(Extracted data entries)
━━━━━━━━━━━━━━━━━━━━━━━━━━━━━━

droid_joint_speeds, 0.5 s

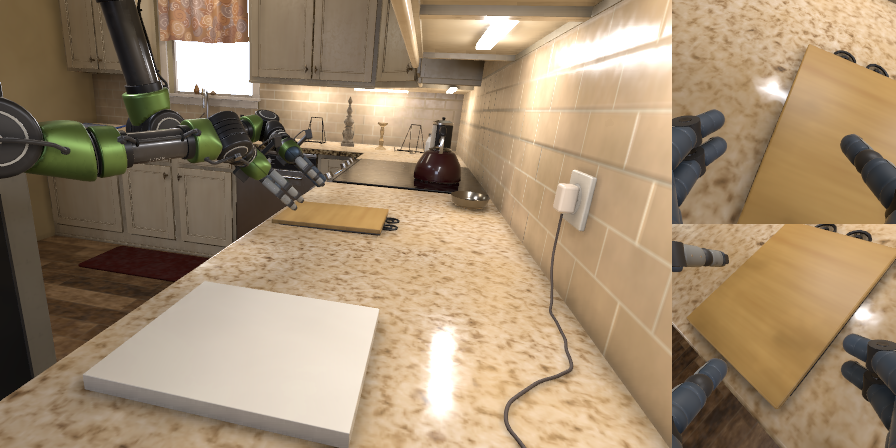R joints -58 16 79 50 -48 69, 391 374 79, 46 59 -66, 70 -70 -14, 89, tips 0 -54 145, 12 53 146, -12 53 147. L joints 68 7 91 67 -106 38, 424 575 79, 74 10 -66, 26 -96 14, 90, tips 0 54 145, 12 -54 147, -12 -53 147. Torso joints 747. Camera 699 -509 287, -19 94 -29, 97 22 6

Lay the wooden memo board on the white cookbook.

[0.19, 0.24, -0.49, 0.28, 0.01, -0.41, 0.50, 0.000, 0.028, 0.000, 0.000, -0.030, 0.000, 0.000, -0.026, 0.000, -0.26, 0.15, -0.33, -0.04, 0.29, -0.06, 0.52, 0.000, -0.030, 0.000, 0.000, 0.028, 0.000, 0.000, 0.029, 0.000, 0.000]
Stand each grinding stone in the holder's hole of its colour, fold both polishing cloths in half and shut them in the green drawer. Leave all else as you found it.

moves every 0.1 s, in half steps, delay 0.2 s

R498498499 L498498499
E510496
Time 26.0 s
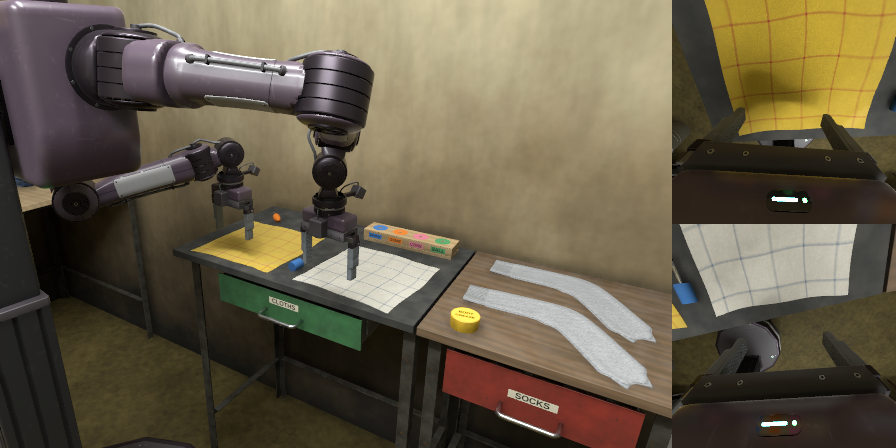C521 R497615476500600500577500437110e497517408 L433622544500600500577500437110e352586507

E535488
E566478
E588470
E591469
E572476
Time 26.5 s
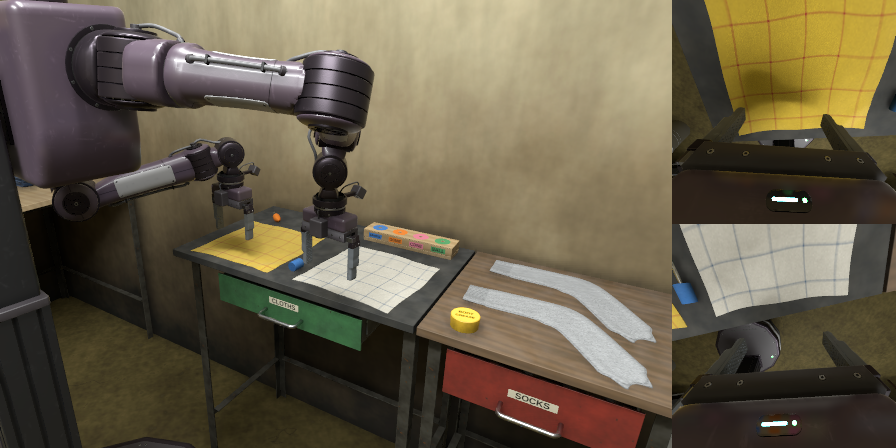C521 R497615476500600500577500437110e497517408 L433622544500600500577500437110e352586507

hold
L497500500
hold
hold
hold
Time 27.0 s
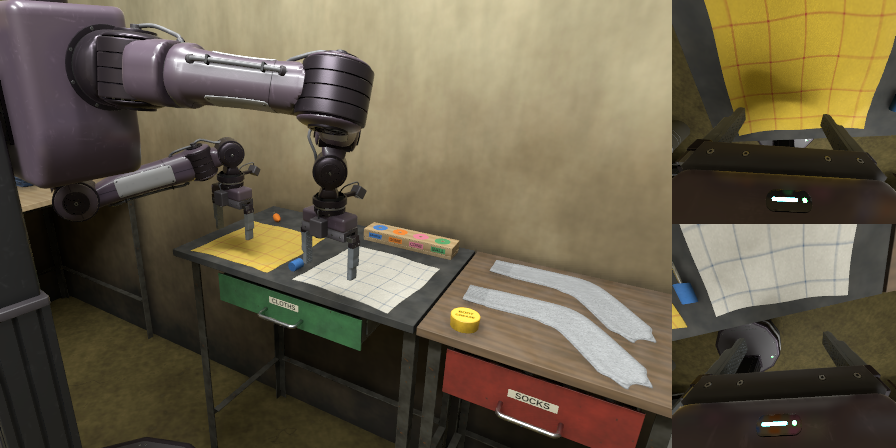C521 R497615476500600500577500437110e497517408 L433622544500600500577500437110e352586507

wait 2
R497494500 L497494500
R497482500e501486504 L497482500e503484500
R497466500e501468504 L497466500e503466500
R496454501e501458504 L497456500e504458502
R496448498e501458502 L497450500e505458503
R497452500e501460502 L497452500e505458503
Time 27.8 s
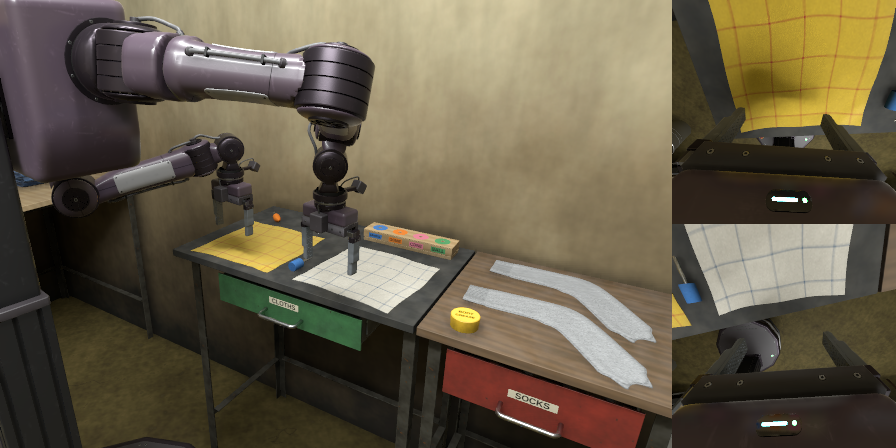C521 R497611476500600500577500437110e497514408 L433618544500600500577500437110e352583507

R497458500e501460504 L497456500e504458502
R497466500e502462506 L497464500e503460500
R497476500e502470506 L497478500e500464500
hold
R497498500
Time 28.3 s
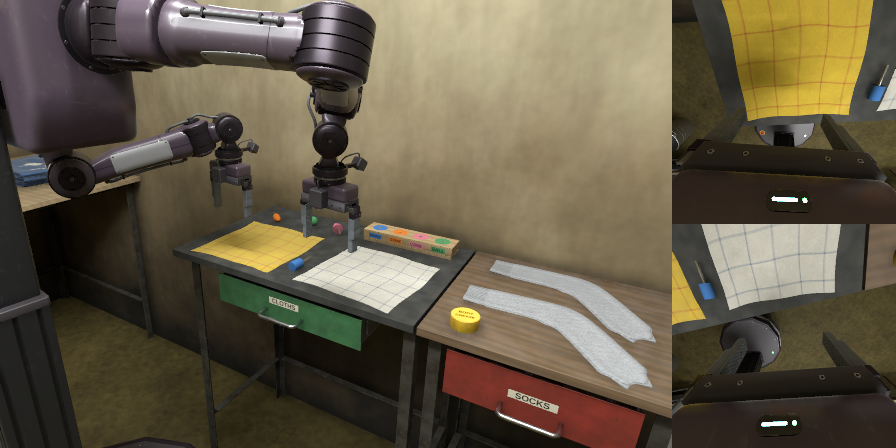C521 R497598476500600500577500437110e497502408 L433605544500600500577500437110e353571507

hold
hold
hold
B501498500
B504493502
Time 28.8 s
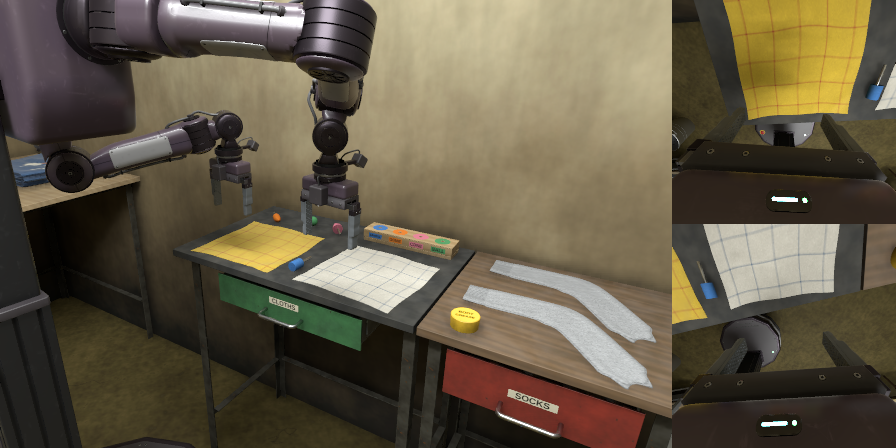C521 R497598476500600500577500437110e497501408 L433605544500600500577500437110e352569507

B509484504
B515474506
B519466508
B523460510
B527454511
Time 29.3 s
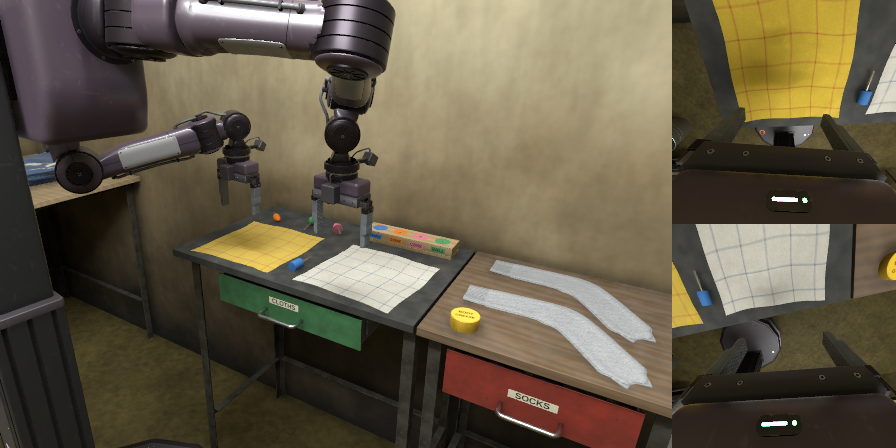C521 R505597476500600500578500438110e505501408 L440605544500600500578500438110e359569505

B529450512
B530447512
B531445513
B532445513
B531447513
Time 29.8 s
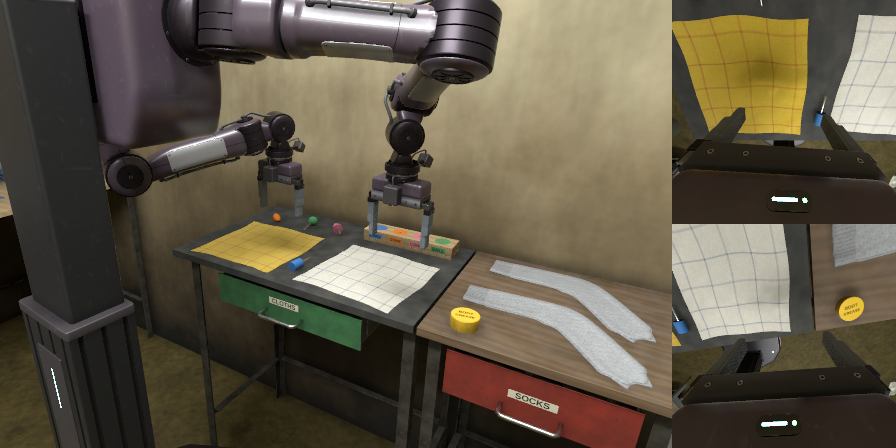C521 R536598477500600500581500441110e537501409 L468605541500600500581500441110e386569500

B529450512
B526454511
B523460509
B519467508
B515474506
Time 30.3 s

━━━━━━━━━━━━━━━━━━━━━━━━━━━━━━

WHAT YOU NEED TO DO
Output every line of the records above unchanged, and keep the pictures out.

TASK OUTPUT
droid_joint_speeds, 0.5 s

R joints -58 16 79 50 -48 69, 391 374 79, 46 59 -66, 70 -70 -14, 89, tips 0 -54 145, 12 53 146, -12 53 147. L joints 68 7 91 67 -106 38, 424 575 79, 74 10 -66, 26 -96 14, 90, tips 0 54 145, 12 -54 147, -12 -53 147. Torso joints 747. Camera 699 -509 287, -19 94 -29, 97 22 6

Lay the wooden memo board on the white cookbook.

[0.19, 0.24, -0.49, 0.28, 0.01, -0.41, 0.50, 0.000, 0.028, 0.000, 0.000, -0.030, 0.000, 0.000, -0.026, 0.000, -0.26, 0.15, -0.33, -0.04, 0.29, -0.06, 0.52, 0.000, -0.030, 0.000, 0.000, 0.028, 0.000, 0.000, 0.029, 0.000, 0.000]
Stand each grinding stone in the holder's hole of its colour, fold both polishing cloths in half and shut them in the green drawer. Leave all else as you found it.

moves every 0.1 s, in half steps, delay 0.2 s

R498498499 L498498499
E510496
Time 26.0 s
C521 R497615476500600500577500437110e497517408 L433622544500600500577500437110e352586507

E535488
E566478
E588470
E591469
E572476
Time 26.5 s
C521 R497615476500600500577500437110e497517408 L433622544500600500577500437110e352586507

hold
L497500500
hold
hold
hold
Time 27.0 s
C521 R497615476500600500577500437110e497517408 L433622544500600500577500437110e352586507

wait 2
R497494500 L497494500
R497482500e501486504 L497482500e503484500
R497466500e501468504 L497466500e503466500
R496454501e501458504 L497456500e504458502
R496448498e501458502 L497450500e505458503
R497452500e501460502 L497452500e505458503
Time 27.8 s
C521 R497611476500600500577500437110e497514408 L433618544500600500577500437110e352583507

R497458500e501460504 L497456500e504458502
R497466500e502462506 L497464500e503460500
R497476500e502470506 L497478500e500464500
hold
R497498500
Time 28.3 s
C521 R497598476500600500577500437110e497502408 L433605544500600500577500437110e353571507

hold
hold
hold
B501498500
B504493502
Time 28.8 s
C521 R497598476500600500577500437110e497501408 L433605544500600500577500437110e352569507

B509484504
B515474506
B519466508
B523460510
B527454511
Time 29.3 s
C521 R505597476500600500578500438110e505501408 L440605544500600500578500438110e359569505

B529450512
B530447512
B531445513
B532445513
B531447513
Time 29.8 s
C521 R536598477500600500581500441110e537501409 L468605541500600500581500441110e386569500

B529450512
B526454511
B523460509
B519467508
B515474506
Time 30.3 s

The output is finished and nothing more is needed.